À la lecture de ces différentes formes de collaboration observées par Gilly, Roux & Trognon (1999), on observe un continuum entre un niveau bas du processus cognitif qui concerne le simple partage d’informations et un niveau élevé du processus cognitif qui fait référence à l’argumentation et la négociation. Le facteur- clef à stimuler dans l’apprentissage est la capacité d’argumentation de l’apprenant. Pour Dillenbourg (2011), un indicateur qui permet d’apprécier ce processus d’élaboration est le taux de transactivité. Il correspond à l’élaboration d’une intervention en fonction de l’intervention de son partenaire. Si le fait de répondre au partenaire constitue un indicateur de transactivité, cet indice reste toutefois limité. Il est plus intéressant de relever dans le contenu des échanges les références à un même objet. Cette transactivité passe pour un apprenant par la reprise de termes et d’idées dans l’historique des échanges.

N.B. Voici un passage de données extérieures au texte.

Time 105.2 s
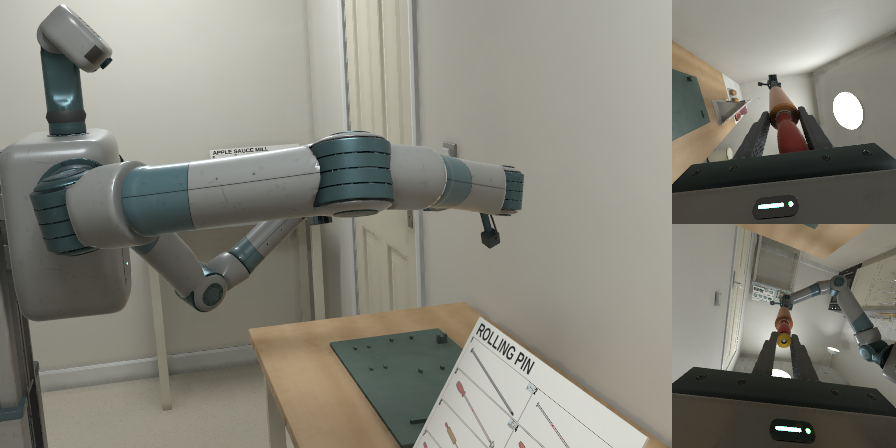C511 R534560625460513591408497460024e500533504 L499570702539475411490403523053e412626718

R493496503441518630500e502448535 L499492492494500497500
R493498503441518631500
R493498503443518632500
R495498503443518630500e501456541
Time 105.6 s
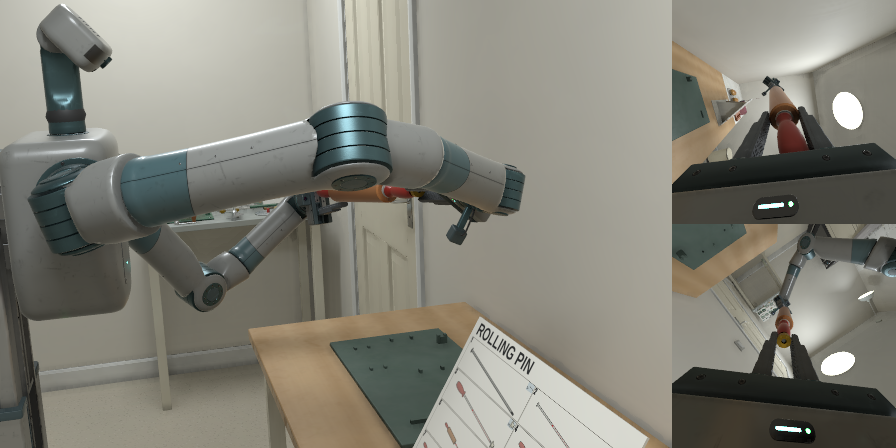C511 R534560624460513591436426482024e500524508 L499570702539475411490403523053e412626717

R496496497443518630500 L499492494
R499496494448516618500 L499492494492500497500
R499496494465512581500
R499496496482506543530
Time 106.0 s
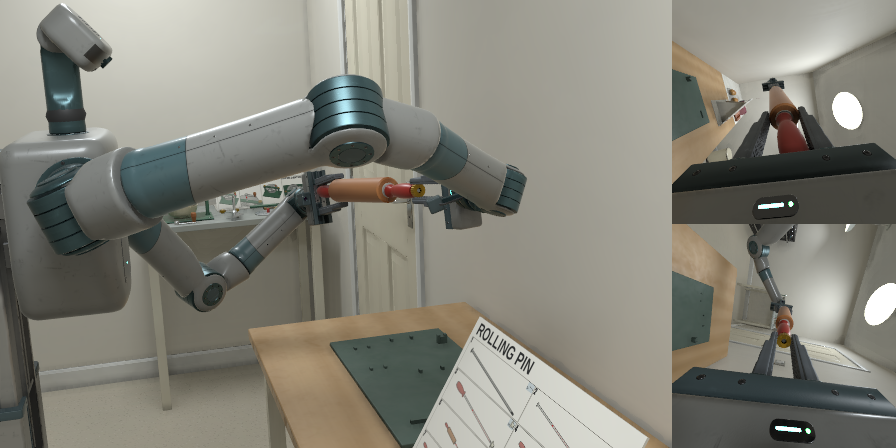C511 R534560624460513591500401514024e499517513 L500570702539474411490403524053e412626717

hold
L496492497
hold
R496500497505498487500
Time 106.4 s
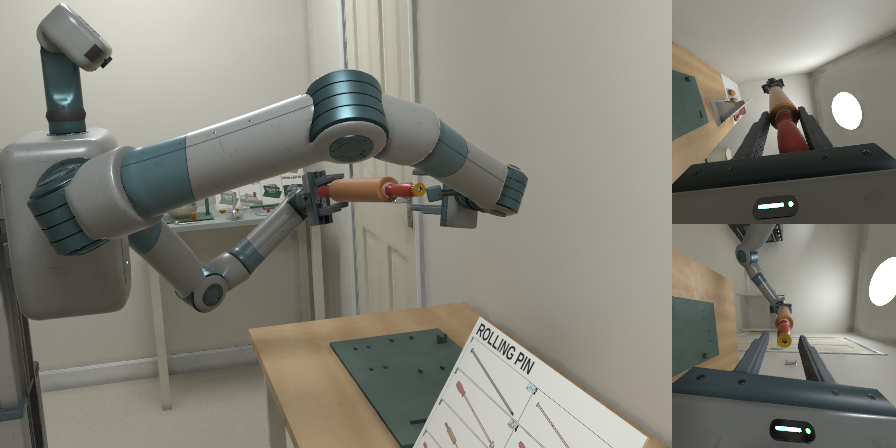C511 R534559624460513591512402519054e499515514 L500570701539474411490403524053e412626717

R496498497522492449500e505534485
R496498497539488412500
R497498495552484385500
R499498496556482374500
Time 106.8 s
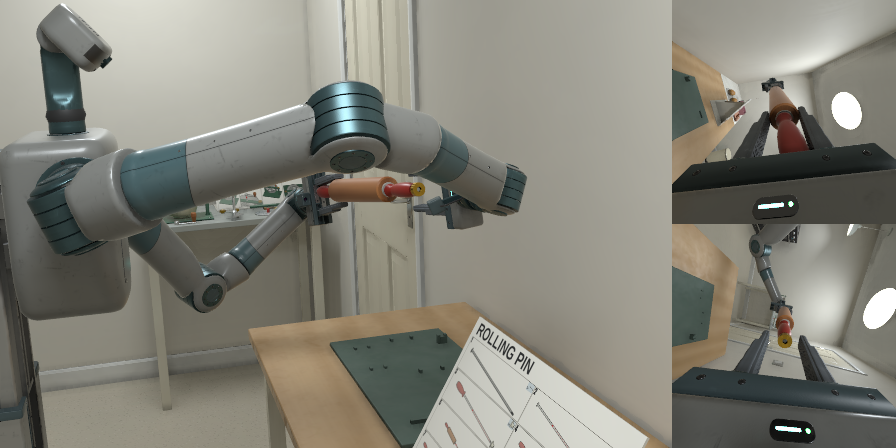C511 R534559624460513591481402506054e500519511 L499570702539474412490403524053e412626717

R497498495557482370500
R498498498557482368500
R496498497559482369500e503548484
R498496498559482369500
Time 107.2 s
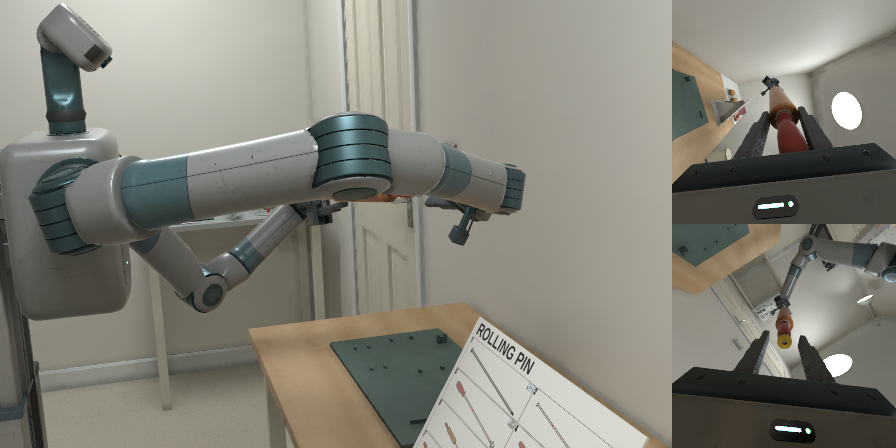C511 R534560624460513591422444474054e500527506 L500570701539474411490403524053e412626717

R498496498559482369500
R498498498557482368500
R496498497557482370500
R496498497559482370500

Dans leurs travaux, Quintin & Masperi (2010) montrent que la présence de la reprise de la parole de l’autre, dans l’élaboration de son propre discours qui contribue également à la qualité des relations, entretient un lien positif avec la qualité des travaux collaboratifs. Cette prise en compte des différentes représentations individuelles contraint également les apprenants à un travail de synthèse qui entraîne la mise en œuvre d’un mécanisme d’induction (Scharwtz, 1995 cité par Mondoux, Auderset & Dillenbourg, 2004) où l’apprenant doit inférer et synthétiser des nouvelles connaissances au départ des échanges produits dans le groupe.

D’un point de vue pédagogique, il apparaît donc essentiel de supporter la qualité interactionnelle et argumentative dans la mesure où elle produit des effets positifs à la fois sur les processus et sur la production collaborative ainsi que sur le développement cognitif individuel.